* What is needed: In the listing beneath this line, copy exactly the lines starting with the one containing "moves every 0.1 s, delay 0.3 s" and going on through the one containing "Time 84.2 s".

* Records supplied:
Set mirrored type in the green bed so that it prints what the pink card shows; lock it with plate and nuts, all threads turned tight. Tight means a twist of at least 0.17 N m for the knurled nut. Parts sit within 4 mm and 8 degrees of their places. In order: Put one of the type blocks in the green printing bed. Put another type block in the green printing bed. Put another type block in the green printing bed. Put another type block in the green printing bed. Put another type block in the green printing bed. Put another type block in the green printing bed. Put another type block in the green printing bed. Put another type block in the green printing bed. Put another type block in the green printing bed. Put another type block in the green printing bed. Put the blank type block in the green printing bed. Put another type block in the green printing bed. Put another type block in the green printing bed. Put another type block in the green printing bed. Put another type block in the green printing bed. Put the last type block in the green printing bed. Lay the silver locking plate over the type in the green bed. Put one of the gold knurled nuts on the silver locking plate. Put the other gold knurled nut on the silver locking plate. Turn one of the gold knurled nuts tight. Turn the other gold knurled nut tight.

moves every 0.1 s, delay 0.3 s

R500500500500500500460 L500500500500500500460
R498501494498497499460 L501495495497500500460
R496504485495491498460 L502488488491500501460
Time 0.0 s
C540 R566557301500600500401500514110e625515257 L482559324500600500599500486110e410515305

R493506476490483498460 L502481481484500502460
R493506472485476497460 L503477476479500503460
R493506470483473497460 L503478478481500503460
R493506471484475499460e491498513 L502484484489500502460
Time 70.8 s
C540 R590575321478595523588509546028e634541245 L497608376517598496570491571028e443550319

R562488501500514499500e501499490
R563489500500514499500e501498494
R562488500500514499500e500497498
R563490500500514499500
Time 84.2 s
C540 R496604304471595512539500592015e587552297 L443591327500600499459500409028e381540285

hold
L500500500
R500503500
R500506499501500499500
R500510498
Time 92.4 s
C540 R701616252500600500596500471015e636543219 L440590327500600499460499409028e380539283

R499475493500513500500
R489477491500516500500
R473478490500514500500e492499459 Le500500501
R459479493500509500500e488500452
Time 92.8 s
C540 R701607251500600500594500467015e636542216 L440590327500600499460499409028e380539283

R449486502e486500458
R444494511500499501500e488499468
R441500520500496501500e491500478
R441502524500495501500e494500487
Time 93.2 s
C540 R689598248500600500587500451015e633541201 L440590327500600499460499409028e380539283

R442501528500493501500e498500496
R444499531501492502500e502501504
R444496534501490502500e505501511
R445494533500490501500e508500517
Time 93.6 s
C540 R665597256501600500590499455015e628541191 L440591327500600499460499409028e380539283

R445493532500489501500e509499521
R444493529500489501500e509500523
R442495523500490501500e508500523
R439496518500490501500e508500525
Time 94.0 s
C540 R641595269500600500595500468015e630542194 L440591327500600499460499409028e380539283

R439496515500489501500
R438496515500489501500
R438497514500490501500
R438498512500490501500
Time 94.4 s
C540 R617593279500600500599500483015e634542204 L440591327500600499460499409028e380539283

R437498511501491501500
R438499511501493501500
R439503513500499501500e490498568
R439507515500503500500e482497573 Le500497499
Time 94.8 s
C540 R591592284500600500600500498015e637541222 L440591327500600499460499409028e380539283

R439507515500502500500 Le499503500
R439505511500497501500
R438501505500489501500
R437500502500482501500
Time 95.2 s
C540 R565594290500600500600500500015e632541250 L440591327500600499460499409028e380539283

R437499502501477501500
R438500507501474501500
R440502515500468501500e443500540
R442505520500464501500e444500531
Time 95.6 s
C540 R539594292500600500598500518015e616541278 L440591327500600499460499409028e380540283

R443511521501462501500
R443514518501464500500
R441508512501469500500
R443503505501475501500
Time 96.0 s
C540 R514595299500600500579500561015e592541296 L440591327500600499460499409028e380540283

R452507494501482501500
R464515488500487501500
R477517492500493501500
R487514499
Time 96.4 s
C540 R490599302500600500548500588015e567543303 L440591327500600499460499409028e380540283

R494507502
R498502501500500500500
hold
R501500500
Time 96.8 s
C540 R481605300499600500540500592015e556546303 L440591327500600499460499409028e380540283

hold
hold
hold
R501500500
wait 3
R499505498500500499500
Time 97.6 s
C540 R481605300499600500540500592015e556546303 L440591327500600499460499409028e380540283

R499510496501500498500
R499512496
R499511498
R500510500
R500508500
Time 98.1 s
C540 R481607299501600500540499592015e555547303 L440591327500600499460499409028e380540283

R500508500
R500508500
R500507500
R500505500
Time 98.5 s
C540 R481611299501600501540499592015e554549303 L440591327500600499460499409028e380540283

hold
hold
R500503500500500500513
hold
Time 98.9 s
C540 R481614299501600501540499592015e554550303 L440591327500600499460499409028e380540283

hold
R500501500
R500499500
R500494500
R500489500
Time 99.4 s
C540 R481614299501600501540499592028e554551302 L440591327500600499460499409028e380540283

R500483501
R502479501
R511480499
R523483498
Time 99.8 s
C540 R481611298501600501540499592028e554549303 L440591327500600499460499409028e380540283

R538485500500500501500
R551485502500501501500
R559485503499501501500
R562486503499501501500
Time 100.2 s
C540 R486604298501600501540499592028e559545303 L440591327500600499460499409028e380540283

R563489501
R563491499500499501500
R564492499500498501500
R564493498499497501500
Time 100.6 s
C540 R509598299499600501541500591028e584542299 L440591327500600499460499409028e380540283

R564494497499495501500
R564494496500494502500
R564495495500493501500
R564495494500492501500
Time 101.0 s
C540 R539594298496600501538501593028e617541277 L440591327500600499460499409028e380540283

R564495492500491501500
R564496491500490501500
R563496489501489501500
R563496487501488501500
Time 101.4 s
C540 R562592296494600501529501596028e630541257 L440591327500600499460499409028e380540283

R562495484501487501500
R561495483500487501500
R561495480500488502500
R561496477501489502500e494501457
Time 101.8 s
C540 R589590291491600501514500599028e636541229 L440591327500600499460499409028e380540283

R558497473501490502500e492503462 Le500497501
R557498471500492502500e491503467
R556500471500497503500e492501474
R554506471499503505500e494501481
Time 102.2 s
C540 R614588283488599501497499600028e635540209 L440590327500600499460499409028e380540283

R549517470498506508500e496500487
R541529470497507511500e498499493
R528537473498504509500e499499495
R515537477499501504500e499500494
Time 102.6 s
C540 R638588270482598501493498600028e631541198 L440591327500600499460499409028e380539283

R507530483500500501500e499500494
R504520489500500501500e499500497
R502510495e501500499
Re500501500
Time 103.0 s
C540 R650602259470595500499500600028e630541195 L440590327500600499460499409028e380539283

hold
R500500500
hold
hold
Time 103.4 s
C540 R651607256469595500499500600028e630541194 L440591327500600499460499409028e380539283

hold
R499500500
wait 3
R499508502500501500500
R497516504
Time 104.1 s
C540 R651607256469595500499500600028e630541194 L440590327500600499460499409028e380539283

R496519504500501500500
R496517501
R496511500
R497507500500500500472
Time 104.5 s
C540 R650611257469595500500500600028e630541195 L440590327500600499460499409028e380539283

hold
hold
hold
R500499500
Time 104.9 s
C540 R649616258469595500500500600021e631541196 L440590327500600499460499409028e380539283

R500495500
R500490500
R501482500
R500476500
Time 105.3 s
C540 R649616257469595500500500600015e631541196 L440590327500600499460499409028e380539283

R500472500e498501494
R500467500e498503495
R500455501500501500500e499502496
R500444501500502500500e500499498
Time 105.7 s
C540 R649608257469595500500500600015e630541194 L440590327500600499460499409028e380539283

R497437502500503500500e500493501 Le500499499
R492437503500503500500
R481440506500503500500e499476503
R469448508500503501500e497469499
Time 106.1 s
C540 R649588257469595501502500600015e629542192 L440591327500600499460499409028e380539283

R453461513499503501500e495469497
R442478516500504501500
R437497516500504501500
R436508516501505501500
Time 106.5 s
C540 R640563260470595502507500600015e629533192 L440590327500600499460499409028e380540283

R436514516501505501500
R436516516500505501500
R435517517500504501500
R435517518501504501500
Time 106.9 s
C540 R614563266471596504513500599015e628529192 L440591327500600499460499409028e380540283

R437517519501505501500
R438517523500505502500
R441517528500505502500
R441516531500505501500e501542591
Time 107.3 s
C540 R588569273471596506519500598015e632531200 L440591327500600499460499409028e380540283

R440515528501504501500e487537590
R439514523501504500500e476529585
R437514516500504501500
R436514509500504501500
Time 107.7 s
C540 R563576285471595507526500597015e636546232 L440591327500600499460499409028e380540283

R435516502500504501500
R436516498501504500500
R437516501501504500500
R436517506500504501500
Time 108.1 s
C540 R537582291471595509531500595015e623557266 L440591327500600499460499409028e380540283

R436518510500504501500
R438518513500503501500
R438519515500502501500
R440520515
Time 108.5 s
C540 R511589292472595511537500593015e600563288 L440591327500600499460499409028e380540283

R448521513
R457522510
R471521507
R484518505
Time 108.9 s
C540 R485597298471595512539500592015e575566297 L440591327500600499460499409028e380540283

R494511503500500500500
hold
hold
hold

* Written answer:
moves every 0.1 s, delay 0.3 s

R500500500500500500460 L500500500500500500460
R498501494498497499460 L501495495497500500460
R496504485495491498460 L502488488491500501460
Time 0.0 s
C540 R566557301500600500401500514110e625515257 L482559324500600500599500486110e410515305

R493506476490483498460 L502481481484500502460
R493506472485476497460 L503477476479500503460
R493506470483473497460 L503478478481500503460
R493506471484475499460e491498513 L502484484489500502460
Time 70.8 s
C540 R590575321478595523588509546028e634541245 L497608376517598496570491571028e443550319

R562488501500514499500e501499490
R563489500500514499500e501498494
R562488500500514499500e500497498
R563490500500514499500
Time 84.2 s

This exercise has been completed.